TEMPO.CO, Surabaya-Badan Pemeriksa Keuangan menggelar audit lingkungan secara serentak kepadatiga perusahaan tambang besar yaitu PT Freeport Indonesia, PT Aneka Tambang, serta PT Newmont Nusa Tenggara. Audit dilakukan untuk melihat kepatuhan tiga perusahaan tersebut dalam mengelola lingkungan di wilayah tambang mereka.
"Audit sudah mulai, dan awal tahun depan sudah kami umumkan hasilnya," kata Anggota BPK Ali Masykur Musa, seusai membuka seminar lingkungan yang diselenggarakan Ikatan Sarjana Nahdlatul Ulama (ISNU) bekerja sama dengan Badan Nasional Penanggulangan Bencana (BNPB) di hotel Shangri-La Surabaya, Minggu 14 Oktober 2012.
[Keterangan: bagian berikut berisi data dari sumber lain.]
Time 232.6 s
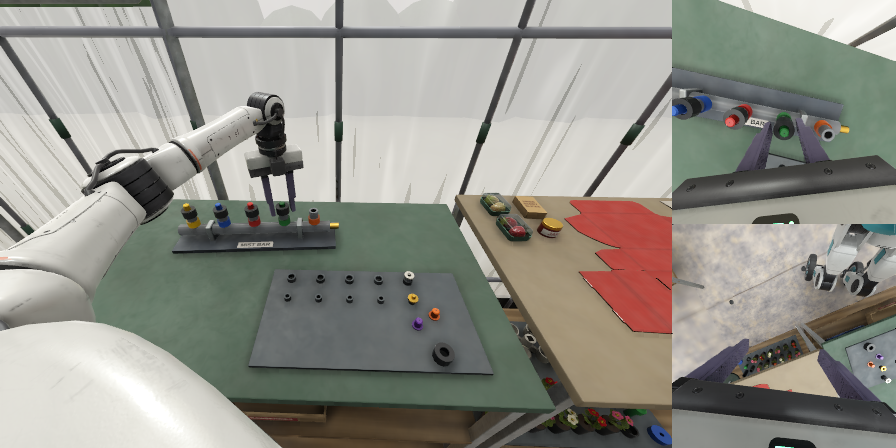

Ali yang juga Ketua Pimpinan Pusat ISNU, mengatakan audit terhadap tiga perusahaan ini akan dilakukan untuk mengetahui beberapa hal, di antaranya mengenai pembayaran pajak serta royalti yang harusnya dibayarkan kepada negara. Selain itu juga akan melihat jaminan reklamasi yang dijadikan agunan bagi ke-tiga perusahaan tersebut, apakah sudah memenuhi standar dan diperuntukkan sebagaimana mestinya. "Prinsipnya kami periksa CCG-nya (clear, clean, and green)," ujarnya.
Pemeriksaan terhadap perusahaan besar di bidang pertambangan, kata Ali, sudah dilakukan sejak 2010 silam. Bahkan dari pemeriksaan pada 2010 lalu BPK berhasil menyelamatkan uang negara sebesar Rp 428 miliar, kemudian pada tahun 2011 Rp 488 miliar yang diselamatkan dari hasil pajak dan royalti yang harusnya dibayarkan perusahaan pertambangan kepada negara.
Menurut Ali, pemerintah saat ini sudah waktunya mempercepat proses renegosiasi kontrak bagi seluruh pertambangan yang ada. Apalagi, bagi hasil bagi negara atas pengelolaan tambang saat ini hanyalah 1 persen untuk emas, dan 3 persen untuk tambaga. "Sangat kecil dan ini harus direnegosiasikan secepatnya," ujarnya.
Sementara itu, seminar sehari bertema "Membangun Komitmen Kebersamaan dalam Penanganan Masalah Lingkungan Hidup dan Becana Alam" yang digelar ISNU dan BNPB setidaknya merekeomendasikan tiga hal. Pertama yaitu desakan kepada pemerintah untuk menata kembali peruntukan kawasan hutan untuk tambang. Desakan ini mengingat penguasaan asing atas tambang yang saat ini mencapai 88 persen.
Kedua mendesak dilakukannya perubahan seluruh regulasi dalam pengelolaan tambang dengan semangat pancasila dan UUD tahun 1945. Sementara rekomendasi ketiga adalah desakan kepada pemerintah untuk lebih memperhatikan aspek lingkungan dalam menerbitkan Kuasa Pertambangan (KP). "Di banyak daerah, imbas pilkada langsung menjadikan KP ini melebihi luasan daratan yang dimiliki. Wis pokoknya asal diberi ijin saja tanpa melihat aspek lingkungan," kata Ali.